Body image, she expressed, was not the bulk of her anxiety, nor was it central to her project. But it was substantial for her personally, as was the case for many other women whom she knew and many whom she had interviewed for her project.
“I think circus is way more accepting of different body types than dance or gymnastics [and similar performance arts],” she said, “but, for me personally, that's been a struggle.”
And in general, she said, “The [circus] community makes good strides to address it, and be supportive of each other, but there's still that internal judgment.
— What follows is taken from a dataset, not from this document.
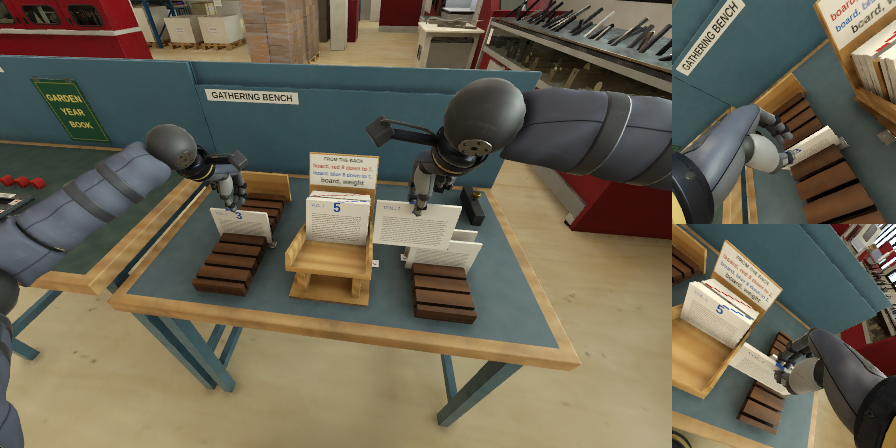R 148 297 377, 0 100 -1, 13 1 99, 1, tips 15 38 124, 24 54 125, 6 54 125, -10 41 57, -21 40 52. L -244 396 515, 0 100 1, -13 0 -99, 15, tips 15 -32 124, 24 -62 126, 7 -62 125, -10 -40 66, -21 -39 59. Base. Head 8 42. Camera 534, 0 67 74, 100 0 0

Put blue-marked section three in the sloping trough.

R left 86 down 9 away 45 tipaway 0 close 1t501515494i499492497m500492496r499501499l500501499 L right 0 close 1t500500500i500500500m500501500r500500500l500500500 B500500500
And going out on stage and not being a stick-thin person is a constant thing.”
She expressed that viewing photos of herself was a “constant battle of trying not to get down on [her]self.”
She added, “My anxiety piece wasn't necessarily about [body image], but it did come up in interviews. [That's] tied into feelings of self-worth, which is tied into anxiety.”
* * *
Luz and I drew our conversation to a close, each expressing our dread and anxiety about listening to our own voices on a recording, amused with our respective feelings of self-consciousness.
I had shared with her some of my own experiences, and she had shared some further details of her story. Each of us withstood the anticipation of judgment or the possibility of feeling misunderstood, because each of us valued connection more over those fears.
“Once you're willing to just go there with someone and connect with them, and be frank about your own issues and talk about theirs, the willingness to [be vulnerable] open[s] doors for [others] to share their stories,” Luz observed.
Luz wanted “Anxiety Project” to create more transparency about mental illness; I wanted to write about it for similar reasons. What happens when you listen to your body, notice what it has to say, and tell the stories you keep hidden? Is our society ready to appreciate not only the beauty of performance but also the beauty of human connection without the need to perform?
And with that, I want to send out a “thank you” to Emma Luz for setting change in motion, and for giving not just a performance, but an invaluable story.